Mohamed Elaalim Adam Ahmed, Ghanim Said Saleh Alsa Idi, Baaziz Ali Alfakih, Maher Ibrahim Ebed Emam

ABSTRACT

This research is an effort to shed light on the positive value of the amazing technical development that has organized humanity in various fields of life towards achieving, establishing and disseminating justice. And research as well; An attempt to emphasize the possibility of achieving and strengthening the philosophy of "technology for good," especially in the field of justice, in a way that contributes to its effective achievement, with strict adherence to established principles of judiciary and litigation. Through it, it is linked to technology. It is not a matter of control and control based on blind academic nervousness, arrogant professional tendencies, or isolated technical dominance. Rather, it is an integration and harmonization between them. For effective management and organization, it achieves better facilitation of access to justice and increases the efficiency and level of the judicial and judicial work system, with transparency. With speed, simplification, and security. All of that; in an advanced, integrated, and diverse work environment. To achieve the research endeavour, we first reviewed: Some aspects of rapid technical development from the first industrial revolution until the fourth industrial revolution, and even; and the features of the Fifth Industrial Revolution that seemed apparent. Then, in the first section, we presented the concept of electronic litigation and technical efforts in the era of the digital revolution.

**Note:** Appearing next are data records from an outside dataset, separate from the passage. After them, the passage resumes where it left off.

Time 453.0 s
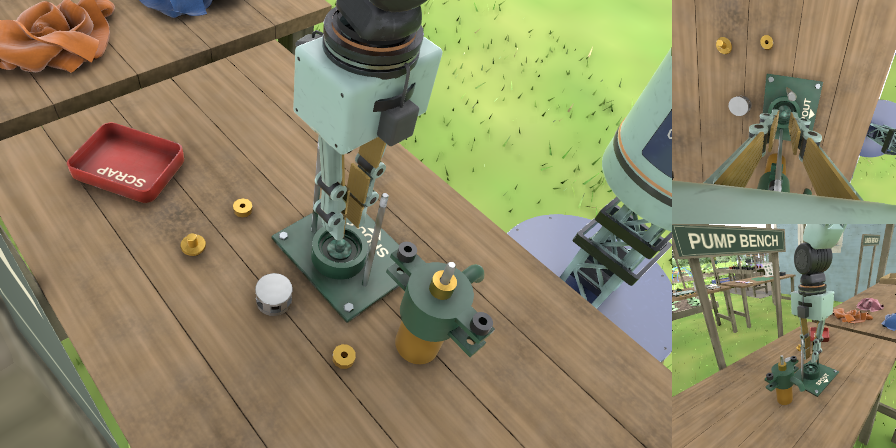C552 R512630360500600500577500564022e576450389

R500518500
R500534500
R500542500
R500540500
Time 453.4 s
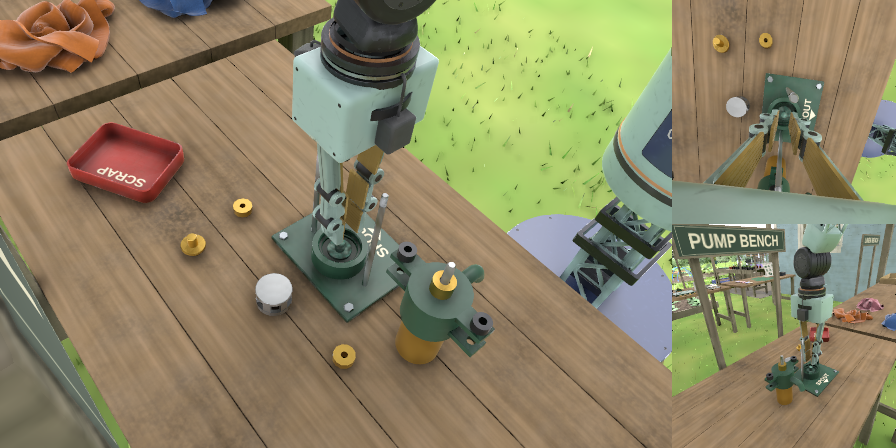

In the second section, we looked at the most important principles of judiciary and litigation, to talk about then: About the dialectical relationship and the possibility of control and harmonization between it and digital technology. The research reached several results and recommendations, most notably: the possibility of achieving a balance between the principles of justice and digital development, provided that some traditional concepts are reformulated and judicial legislation is modernized. With the use of the "robot judge" in a limited way, without prejudice to the role of the human judge.